Accès aux soins - Encadrement de l'installation des médecins : le Conseil de l'ordre n'est plus si sûr
Le 29 mai dernier, le Conseil national de l'ordre des médecins (Cnom) prenait position en faveur de mesure très directives - sinon coercitives - sur l'installation des jeunes médecins (voir notre article ci-contre du 30 mai 2012). Comme l'annonçait Localtis, cette prise de position inattendue a rapidement tourné au conflit de générations entre les médecins déjà bien installés dans la profession et non concernés par une telle mesure - ce qui est le cas de ceux siégeant au Conseil de l'ordre - et les jeunes médecins et étudiants en médecine, qui craignent de ne plus pouvoir choisir librement leur lieu d'exercice. Dès le 8 juin, les organisations représentant les jeunes médecins ont donc publié un communiqué commun exprimant "leur opposition tant sur la forme que sur le fond à ces recommandations [...], élaborées sans concertation avec les principaux intéressés".

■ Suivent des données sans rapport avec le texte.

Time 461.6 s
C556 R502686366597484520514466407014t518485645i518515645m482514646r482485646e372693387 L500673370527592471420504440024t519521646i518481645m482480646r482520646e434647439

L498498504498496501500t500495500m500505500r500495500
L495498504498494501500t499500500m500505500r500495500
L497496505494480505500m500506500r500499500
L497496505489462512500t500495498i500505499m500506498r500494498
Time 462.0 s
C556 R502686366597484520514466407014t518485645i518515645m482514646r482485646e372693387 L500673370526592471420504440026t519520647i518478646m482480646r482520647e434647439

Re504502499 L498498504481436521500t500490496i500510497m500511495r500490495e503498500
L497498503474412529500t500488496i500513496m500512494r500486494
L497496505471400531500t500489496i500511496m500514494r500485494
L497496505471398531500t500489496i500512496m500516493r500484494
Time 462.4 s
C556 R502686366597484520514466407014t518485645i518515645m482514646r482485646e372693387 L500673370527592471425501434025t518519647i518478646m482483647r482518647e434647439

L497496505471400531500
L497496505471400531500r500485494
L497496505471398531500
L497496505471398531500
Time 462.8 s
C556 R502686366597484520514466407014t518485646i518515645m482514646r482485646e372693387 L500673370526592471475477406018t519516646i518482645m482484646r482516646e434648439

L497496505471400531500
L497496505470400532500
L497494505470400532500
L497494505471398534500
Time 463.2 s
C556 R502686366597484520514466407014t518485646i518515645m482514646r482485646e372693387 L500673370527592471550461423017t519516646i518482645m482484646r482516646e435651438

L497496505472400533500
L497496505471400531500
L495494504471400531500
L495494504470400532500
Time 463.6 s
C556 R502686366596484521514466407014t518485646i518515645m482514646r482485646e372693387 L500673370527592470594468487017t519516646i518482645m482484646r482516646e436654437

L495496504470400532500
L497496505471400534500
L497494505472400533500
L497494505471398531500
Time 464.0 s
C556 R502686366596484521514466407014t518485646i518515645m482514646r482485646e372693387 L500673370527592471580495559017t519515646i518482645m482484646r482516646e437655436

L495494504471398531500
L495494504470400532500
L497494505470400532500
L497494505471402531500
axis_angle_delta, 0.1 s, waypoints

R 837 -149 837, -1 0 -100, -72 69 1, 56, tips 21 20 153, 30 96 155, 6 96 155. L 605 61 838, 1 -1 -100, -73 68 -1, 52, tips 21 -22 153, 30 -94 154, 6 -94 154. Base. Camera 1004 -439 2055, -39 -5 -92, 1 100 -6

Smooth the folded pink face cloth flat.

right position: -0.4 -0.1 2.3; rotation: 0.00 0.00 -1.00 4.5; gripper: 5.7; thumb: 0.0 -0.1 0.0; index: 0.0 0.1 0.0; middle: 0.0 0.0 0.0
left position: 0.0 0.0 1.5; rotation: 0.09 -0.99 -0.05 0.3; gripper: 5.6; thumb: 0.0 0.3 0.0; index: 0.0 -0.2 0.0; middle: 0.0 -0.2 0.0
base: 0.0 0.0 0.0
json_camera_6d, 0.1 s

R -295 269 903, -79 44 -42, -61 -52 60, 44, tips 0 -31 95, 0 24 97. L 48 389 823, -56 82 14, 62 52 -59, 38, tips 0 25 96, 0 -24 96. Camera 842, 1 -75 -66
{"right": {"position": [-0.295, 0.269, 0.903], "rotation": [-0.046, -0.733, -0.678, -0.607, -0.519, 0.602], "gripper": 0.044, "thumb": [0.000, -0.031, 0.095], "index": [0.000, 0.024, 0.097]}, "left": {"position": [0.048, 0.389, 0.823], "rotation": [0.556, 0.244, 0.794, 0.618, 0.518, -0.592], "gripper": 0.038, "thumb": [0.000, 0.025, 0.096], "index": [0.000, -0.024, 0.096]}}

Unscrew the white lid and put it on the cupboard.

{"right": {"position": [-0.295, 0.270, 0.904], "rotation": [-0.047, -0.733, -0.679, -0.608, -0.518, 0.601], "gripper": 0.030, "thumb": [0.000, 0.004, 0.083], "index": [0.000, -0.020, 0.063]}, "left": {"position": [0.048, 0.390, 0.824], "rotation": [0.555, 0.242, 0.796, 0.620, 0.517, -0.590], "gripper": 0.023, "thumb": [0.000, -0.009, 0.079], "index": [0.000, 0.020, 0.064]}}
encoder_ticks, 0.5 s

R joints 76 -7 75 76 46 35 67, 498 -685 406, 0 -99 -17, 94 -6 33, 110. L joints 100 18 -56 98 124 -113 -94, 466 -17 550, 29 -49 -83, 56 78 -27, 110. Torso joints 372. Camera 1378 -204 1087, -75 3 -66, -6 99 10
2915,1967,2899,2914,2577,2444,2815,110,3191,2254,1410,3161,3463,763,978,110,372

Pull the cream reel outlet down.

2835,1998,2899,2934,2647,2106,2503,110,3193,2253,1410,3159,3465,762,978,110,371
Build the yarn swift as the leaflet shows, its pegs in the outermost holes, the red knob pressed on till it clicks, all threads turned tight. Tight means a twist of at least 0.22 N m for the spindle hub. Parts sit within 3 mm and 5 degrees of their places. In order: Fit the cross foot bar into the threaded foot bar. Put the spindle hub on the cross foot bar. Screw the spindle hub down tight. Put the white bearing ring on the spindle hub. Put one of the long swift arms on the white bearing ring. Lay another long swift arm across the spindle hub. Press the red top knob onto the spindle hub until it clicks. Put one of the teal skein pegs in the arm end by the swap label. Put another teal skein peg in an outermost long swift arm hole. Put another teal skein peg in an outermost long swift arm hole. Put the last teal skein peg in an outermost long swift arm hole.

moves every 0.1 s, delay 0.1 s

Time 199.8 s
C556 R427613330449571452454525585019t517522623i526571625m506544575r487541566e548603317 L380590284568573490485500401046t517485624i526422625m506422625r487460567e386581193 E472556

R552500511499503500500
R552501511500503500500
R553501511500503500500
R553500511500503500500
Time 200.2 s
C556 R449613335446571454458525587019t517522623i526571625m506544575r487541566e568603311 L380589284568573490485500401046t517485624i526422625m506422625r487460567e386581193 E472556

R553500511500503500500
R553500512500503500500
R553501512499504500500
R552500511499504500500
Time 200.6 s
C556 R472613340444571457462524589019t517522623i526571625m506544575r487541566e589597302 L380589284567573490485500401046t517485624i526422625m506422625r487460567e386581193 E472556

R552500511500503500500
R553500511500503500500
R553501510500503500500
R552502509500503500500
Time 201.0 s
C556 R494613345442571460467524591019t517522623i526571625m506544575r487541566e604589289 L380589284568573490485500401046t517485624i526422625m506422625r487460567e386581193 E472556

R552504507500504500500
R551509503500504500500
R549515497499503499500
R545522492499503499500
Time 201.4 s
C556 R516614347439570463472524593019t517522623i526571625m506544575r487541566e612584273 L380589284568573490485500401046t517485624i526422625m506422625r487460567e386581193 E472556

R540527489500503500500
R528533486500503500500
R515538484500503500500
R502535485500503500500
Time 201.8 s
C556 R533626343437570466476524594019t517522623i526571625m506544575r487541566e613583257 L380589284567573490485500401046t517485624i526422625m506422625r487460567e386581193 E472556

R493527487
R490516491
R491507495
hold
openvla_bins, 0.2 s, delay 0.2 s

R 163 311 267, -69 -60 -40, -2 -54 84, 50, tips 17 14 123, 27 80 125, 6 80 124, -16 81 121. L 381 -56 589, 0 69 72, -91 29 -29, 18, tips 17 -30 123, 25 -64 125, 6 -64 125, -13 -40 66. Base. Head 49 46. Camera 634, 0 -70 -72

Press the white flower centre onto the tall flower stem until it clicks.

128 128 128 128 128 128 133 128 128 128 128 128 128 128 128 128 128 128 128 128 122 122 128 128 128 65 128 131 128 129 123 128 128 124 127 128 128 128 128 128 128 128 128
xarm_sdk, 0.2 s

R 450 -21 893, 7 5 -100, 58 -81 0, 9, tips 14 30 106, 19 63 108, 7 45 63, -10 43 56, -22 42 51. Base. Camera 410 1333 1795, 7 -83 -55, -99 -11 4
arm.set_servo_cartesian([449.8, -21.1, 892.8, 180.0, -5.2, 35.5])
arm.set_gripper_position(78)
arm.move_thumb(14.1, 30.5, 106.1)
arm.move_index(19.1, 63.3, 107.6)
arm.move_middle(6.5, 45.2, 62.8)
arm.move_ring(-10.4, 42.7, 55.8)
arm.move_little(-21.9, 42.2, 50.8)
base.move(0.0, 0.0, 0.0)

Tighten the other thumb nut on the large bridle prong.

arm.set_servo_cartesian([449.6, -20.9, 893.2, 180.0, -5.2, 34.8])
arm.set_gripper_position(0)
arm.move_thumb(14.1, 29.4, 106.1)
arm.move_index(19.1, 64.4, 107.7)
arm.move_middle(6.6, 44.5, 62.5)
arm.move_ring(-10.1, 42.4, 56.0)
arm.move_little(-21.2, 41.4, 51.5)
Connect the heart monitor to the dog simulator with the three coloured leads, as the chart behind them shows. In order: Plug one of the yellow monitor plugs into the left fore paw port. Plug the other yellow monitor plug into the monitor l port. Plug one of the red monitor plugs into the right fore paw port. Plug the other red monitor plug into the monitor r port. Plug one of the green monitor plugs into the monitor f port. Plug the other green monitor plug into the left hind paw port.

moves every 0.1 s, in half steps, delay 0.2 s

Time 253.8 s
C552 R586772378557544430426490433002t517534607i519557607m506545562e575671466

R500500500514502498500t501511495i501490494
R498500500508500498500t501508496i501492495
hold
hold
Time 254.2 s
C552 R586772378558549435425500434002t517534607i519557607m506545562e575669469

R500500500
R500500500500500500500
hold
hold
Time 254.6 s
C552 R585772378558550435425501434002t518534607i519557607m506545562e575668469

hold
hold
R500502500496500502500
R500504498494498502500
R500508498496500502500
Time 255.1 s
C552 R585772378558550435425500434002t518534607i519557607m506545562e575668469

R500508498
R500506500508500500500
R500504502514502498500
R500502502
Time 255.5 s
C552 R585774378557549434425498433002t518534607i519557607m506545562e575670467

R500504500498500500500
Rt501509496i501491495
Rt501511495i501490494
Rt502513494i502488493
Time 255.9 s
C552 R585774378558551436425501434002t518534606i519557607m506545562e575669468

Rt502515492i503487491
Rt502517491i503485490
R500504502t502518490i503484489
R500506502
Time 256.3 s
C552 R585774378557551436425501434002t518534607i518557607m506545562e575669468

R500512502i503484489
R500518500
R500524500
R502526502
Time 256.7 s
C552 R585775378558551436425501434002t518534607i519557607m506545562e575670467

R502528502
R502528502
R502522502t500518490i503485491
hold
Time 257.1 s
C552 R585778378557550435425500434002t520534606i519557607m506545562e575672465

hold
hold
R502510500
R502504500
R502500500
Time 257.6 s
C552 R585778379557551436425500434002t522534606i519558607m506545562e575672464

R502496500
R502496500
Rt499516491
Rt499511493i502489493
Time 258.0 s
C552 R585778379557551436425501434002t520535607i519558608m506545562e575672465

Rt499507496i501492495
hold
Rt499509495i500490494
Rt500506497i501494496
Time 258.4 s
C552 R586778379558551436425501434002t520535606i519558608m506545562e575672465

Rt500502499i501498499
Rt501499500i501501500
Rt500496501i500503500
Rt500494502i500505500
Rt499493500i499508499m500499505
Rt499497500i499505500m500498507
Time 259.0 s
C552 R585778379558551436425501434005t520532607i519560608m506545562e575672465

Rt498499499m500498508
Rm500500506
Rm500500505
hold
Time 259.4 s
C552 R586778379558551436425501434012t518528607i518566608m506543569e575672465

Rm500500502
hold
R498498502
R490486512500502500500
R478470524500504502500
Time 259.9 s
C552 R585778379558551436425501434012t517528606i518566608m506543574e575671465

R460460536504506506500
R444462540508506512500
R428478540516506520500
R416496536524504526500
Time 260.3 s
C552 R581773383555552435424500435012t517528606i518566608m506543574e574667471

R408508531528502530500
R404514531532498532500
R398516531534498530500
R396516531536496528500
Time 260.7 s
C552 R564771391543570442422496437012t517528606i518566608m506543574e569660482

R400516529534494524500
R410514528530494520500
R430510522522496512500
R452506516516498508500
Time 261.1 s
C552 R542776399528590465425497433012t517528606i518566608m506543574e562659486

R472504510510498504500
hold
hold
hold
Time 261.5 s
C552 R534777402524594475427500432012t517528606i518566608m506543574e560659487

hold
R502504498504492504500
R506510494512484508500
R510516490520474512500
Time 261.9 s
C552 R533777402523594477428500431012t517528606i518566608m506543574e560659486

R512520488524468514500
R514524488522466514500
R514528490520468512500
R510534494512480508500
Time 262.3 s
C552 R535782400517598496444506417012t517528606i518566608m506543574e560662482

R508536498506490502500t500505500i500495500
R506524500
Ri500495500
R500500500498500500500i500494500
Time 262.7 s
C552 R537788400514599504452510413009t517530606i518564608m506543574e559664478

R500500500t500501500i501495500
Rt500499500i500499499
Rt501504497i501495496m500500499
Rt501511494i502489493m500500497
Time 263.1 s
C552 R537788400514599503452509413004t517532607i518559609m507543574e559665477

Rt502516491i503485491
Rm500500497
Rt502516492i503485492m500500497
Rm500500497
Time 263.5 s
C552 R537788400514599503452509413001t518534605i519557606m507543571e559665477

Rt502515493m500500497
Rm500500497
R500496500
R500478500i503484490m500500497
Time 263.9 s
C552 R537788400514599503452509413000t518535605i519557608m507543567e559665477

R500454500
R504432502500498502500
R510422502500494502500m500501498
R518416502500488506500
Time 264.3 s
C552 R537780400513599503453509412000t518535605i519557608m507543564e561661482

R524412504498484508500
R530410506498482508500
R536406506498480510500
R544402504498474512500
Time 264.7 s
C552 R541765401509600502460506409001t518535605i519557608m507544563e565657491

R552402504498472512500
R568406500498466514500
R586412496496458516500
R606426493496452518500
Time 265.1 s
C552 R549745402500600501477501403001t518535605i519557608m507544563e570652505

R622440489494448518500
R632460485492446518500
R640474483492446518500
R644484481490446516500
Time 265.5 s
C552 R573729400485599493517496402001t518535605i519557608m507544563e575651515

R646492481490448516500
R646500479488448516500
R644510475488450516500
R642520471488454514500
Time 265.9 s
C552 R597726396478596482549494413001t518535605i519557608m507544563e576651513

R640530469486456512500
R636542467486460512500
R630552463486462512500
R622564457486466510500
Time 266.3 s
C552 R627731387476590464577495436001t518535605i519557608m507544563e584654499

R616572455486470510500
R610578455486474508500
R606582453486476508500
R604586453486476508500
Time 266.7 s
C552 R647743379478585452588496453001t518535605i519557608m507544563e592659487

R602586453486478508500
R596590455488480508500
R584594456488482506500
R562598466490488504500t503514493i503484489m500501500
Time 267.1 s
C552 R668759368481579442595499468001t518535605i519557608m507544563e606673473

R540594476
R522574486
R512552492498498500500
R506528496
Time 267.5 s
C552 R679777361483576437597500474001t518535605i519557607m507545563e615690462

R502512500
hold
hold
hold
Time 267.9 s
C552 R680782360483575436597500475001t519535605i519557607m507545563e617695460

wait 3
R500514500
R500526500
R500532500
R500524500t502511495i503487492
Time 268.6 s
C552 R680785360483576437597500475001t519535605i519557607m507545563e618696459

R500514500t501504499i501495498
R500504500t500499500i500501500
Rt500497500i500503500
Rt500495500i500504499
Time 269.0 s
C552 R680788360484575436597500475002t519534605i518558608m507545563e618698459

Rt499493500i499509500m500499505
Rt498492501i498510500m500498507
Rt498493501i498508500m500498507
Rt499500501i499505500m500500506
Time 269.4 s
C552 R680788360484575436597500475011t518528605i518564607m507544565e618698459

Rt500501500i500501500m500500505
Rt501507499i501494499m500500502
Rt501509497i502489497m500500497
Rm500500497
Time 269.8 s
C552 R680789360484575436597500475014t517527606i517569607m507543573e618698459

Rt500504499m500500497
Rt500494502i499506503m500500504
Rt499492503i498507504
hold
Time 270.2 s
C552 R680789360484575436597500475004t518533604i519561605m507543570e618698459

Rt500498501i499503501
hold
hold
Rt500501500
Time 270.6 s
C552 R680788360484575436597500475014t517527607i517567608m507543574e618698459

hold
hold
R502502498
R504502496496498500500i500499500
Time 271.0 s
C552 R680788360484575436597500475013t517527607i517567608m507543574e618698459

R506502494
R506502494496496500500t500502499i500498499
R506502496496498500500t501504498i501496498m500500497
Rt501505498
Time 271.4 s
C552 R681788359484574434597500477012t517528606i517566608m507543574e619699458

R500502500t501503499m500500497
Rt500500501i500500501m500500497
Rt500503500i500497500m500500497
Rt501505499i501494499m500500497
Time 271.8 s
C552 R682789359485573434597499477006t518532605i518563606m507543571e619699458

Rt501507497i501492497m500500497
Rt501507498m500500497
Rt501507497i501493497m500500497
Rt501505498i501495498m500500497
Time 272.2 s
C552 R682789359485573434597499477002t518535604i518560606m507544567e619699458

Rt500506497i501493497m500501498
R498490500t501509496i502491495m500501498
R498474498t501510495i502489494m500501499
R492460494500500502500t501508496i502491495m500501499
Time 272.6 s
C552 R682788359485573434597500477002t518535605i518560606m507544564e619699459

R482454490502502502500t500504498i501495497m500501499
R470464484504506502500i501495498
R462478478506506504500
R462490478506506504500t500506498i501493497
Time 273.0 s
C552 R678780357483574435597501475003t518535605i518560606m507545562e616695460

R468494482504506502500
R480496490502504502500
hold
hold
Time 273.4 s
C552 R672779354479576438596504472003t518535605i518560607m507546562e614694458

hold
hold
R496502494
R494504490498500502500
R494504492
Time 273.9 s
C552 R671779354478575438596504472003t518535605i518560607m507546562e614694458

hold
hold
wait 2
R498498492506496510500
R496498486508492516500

Devant les vives réactions suscitées au sein de la profession, le Conseil de l'ordre a organisé le 23 juin une assemblée générale extraordinaire, que l'on devine animée. Dans un communiqué du 26 juin, le conseil rappelle que ses recommandations "ont levé deux tabous" (le second étant celui du plafonnement des honoraires) et reconnaît que "ces sujets interpellent l'ensemble de la profession, en particulier les étudiants, internes et jeunes médecins". Il en tire la conclusion en annonçant, dans une formule un peu surprenante, "un moratoire jusqu'à mi-octobre 2012 sur ces propositions". En attendant, il estime qu'il convient d'approfondir la réflexion et "invite l'ensemble des acteurs à se réunir et à envisager des solutions". Les conseils départementaux et régionaux de l'ordre se sont déjà saisis de la question et les conclusions seront débattues lors de la prochaine assemblée générale de l'ordre, le 13 octobre 2012.
Sur ce sujet très sensible, le Cnom se retrouve en effet un peu seul. Si la plupart des associations de collectivités se sont montrées favorables à sa prise de position (voir notre article ci-contre du 12 juin 2012), l'ordre n'a pas vraiment été suivi par le gouvernement. Concluant un colloque organisé le 26 juin par Sciences Po Paris, Marisol Touraine s'est en effet montrée très prudente, en affirmant : "Pour ce qui est de l'installation [des médecins], aujourd'hui, je joue la carte de la négociation, de la concertation et du dialogue." Tout en reconnaissant que la question des déserts médicaux est "un des grands défis et une des grandes inégalités [...] apparus au cours des dernières années", la ministre des Affaires sociales et de la Santé estime que "la première mesure à prendre, c'est de revoir les études médicales", avec la nécessité de "multiplier et d'imposer les stages" et de développer "des pôles de santé de proximité" afin de "répondre aux préoccupations des jeunes médecins". Ce n'est qu'en cas d'échec de la concertation que le gouvernement pourrait envisager des mesures plus contraignantes.